Door de ogen van Lao Zi 

Tekst door Dominique Seelen, beeld door Bert Slenders

Begin dit jaar kreeg ik van mijn ouders een nieuwe geïllustreerde editie van de Tao te Ching cadeau. Dit boek is een van de belangrijkste werken uit de oosterse filosofie. Mijn uitgave is voorzien van zowel oude Chinese prenten als foto’s van spiritueel aandoende landschappen.

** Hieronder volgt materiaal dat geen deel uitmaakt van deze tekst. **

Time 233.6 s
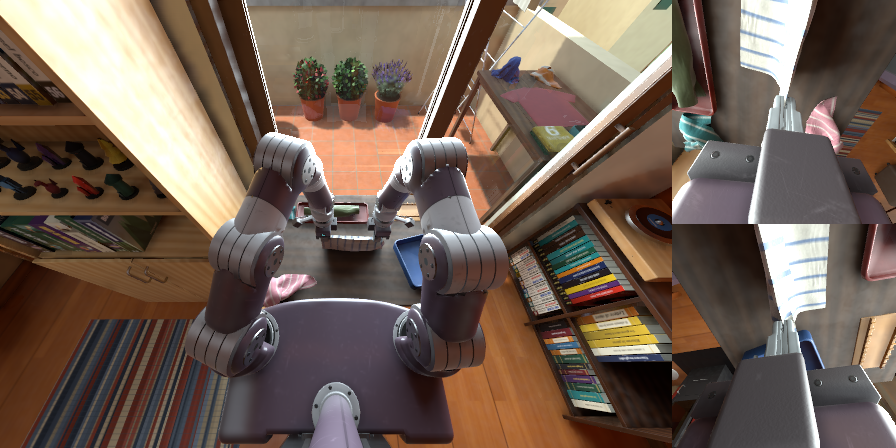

Hoewel ik slechts de eerste paar hoofdstukken gelezen heb (en ik er dus nog zo’n honderdvijftig te gaan heb), deel ik graag een paar bijzondere inzichten die ik nu al heb verkregen uit dit mythische boek. 

Ontstaan 

Voordat we in de inhoud van het boek duiken, is het interessant even te kijken naar de ontstaansgeschiedenis van de Tao te Ching. Hoewel een precieze tijd en plek lastig aan te wijzen vallen, speelt het ontstaansverhaal zich waarschijnlijk af in China rond de zesde eeuw voor Christus. Toen leefde een wijze kluizenaar, genaamd Dan. Hij was de leermeester van Confucius, de ‘uitvinder’ van het confucianisme. Teleurgesteld in de politieke corruptie in China, verliet Dan op latere leeftijd zijn vaderland onder de naam Lao Dan (oude Dan). Bij de grens werd hem door de wachter gevraagd zijn Tao achter te laten. Omdat Tao zoiets betekent als ‘leidraad’ of ‘weg’, vroeg de grenswachter Dan dus eigenlijk zijn wijsheden over het pad van het leven over te dragen. Lao Dan schreef toen de zogenoemde Vijfduizend Woorden op, en vertrok uit China. Lao Dan, later Lao Zi genoemd (Oude Meester), zou in de eeuwen daarna binnen het taoïsme beschouwd worden als een God. Zijn Vijfduizend Woorden werden omgedoopt tot de Tao te Ching. Niet alleen voor het taoïsme, maar ook voor het boeddhisme zou Lao Zi van belang zijn geweest. Er wordt geloofd dat hij na zijn afscheid van China opgedoken is in India als leermeester van Boeddha. Zo wordt dan ook de ontwikkeling van het boeddhisme uit het taoïsme verklaard –het is de vraag of dit daadwerkelijk klopt. 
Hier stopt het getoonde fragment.